Ummm, I guess, I will just remove everything and install it again.

Thanks anyway,
Kulathep

On 5/24/07, McCalla, Mac <macmccalla_at_[hidden]> wrote:

        Sorry, i see you did that earlier. have you tried the mpirun
with -v parameter as well?

________________________________

        From: lam-bounces_at_[hidden] [mailto:lam-bounces_at_[hidden]]
On Behalf Of K. Charoenpornwattana Ter
        Sent: 24 May 2007 19:57
        
        To: General LAM/MPI mailing list
        Subject: Re: LAM: lamboot is ok, mpirun is not
        

        
        [ter_at_uftoscar ~]$ which mpirun
        /opt/lam-7.1.3/bin/mpirun
        [ter_at_uftoscar ~]$ cexec which mpirun
        ************************* oscar_cluster
*************************
        --------- oscarnode1---------
        /opt/lam-7.1.3/bin/mpirun
        --------- oscarnode2---------
        /opt/lam-7.1.3/bin/mpirun
        --------- oscarnode3---------
        /opt/lam-7.1.3/bin/mpirun
        --------- oscarnode4---------
        /opt/lam-7.1.3/bin/mpirun
        --------- oscarnode5---------
        /opt/lam-7.1.3/bin/mpirun
        --------- oscarnode6---------
        /opt/lam-7.1.3/bin/mpirun
        --------- oscarnode7---------
        /opt/lam-7.1.3/bin/mpirun
        --------- oscarnode8---------
        /opt/lam-7.1.3/bin/mpirun
        --------- oscarnode9---------
        /opt/lam-7.1.3/bin/mpirun
        --------- oscarnode10---------
        /opt/lam-7.1.3/bin/mpirun
        --------- oscarnode11---------
        /opt/lam-7.1.3/bin/mpirun
        --------- oscarnode12---------
        /opt/lam-7.1.3/bin/mpirun
        --------- oscarnode13---------
        /opt/lam-7.1.3/bin/mpirun
        
        Thanks
        
        
        On 5/24/07, McCalla, Mac <macmccalla_at_[hidden] > wrote:

                Hi,
                    just for grins, what does "which mpirun" show?
......
                 
                mac mccalla

________________________________

                From: lam-bounces_at_[hidden] [mailto:
lam-bounces_at_[hidden] <mailto:lam-bounces_at_[hidden]> ] On Behalf Of
K. Charoenpornwattana Ter
                Sent: 24 May 2007 14:47
                To: General LAM/MPI mailing list
                Subject: Re: LAM: lamboot is ok, mpirun is not
                
                
                
                On 5/24/07, Jeff Squyres <jsquyres_at_[hidden]> wrote:
                

                        That is just weird -- I don't think I've seen a
case where tping
                        worked (implying that inter-lamd communication
is working), but
                        running applications did not.

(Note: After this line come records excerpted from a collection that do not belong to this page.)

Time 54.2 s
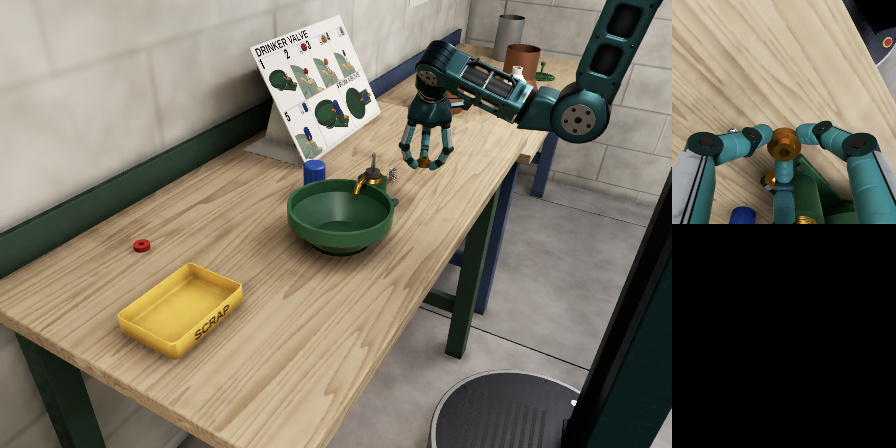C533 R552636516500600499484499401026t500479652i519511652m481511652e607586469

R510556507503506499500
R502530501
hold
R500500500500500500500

                Yes, it's kinda weird. I just noticed something, After
running mpirun, tping doesn't work anymore, See below.
                
                [ter_at_uftoscar test]$ lamboot -v host
                LAM 7.1.3/MPI 2 C++/ROMIO - Indiana University
                
                n-1<12514> ssi:boot:base:linear: booting n0 (uftoscar)
                ...
                n-1<12514> ssi:boot:base:linear: finished
                [ter_at_uftoscar test]$ tping -c 3 n0-13
                  1 byte from 13 remote nodes and 1 local node: 0.007
secs
                  1 byte from 13 remote nodes and 1 local node: 0.005
secs
                  1 byte from 13 remote nodes and 1 local node: 0.006
secs
                
                3 messages, 3 bytes (0.003K), 0.017 secs (0.340K/sec)
                roundtrip min/avg/max: 0.005/0.006/0.007
                [ter_at_uftoscar test]$ mpicc ring.c -o ring.out
<---LAM's mpicc
                [ter_at_uftoscar test]$ mpirun -np 13 ring.out
                <freeze> (so I pressed Ctrl-C to cancel)
                
                ********************* WARNING ***********************
                This is a vulnerable region. Exiting the application
                now may lead to improper cleanup of temporary objects
                To exit the application, press Ctrl-C again
                ********************* WARNING ************************
                [ter_at_uftoscar test]$ tping -c 3 n0-13
                <freeze> :-(
                

                        The only thing that I can think of is that there
is some firewalling
                        in place that only allows arbitrary UDP traffic
through...? (inter-
                        lamd traffic is UDP, not TCP) That doesn't seem
to make sense,
                        though, if MPICH works (cexec uses ssh, which is
most certainly
                        allowed). But can you triple check that there
are no firewalls tcp
                        rules in place that restrict UDP/TCP traffic?
(e.g., iptables)

                I did. no firewall is running on any nodes.
                
                [root_at_uftoscar ~]# service iptables status
                Firewall is stopped.
                [root_at_uftoscar ~]# service pfilter status
                pfilter is stopped
                [root_at_uftoscar ~]# cexec service iptables status
                ************************* oscar_cluster
*************************
                --------- oscarnode1---------
                Firewall is stopped.
                .....
                --------- oscarnode13---------
                Firewall is stopped.
                
                [root_at_uftoscar ~]# cexec service pfilter status <-- I
already removed pfilter.
                ************************* oscar_cluster
*************************
                --------- oscarnode1---------
                pfilter: unrecognized service
                ....
                --------- oscarnode13---------
                pfilter: unrecognized service
                 
                

                        Also try running tping / mpirun / lamexec from a
node other than the
                        origin (i.e., the node you lambooted from).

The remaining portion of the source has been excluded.